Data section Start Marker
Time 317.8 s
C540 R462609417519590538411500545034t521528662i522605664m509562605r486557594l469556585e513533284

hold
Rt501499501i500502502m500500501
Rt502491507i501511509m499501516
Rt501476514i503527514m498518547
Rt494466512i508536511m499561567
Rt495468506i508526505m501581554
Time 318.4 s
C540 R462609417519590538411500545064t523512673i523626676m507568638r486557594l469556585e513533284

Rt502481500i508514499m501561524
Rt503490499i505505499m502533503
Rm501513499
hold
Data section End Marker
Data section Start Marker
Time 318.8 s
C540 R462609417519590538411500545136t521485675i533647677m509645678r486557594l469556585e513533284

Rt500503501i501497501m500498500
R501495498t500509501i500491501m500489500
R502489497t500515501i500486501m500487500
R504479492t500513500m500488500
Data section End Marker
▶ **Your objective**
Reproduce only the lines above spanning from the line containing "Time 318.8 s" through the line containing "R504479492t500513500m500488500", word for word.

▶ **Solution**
Time 318.8 s
C540 R462609417519590538411500545136t521485675i533647677m509645678r486557594l469556585e513533284

Rt500503501i501497501m500498500
R501495498t500509501i500491501m500489500
R502489497t500515501i500486501m500487500
R504479492t500513500m500488500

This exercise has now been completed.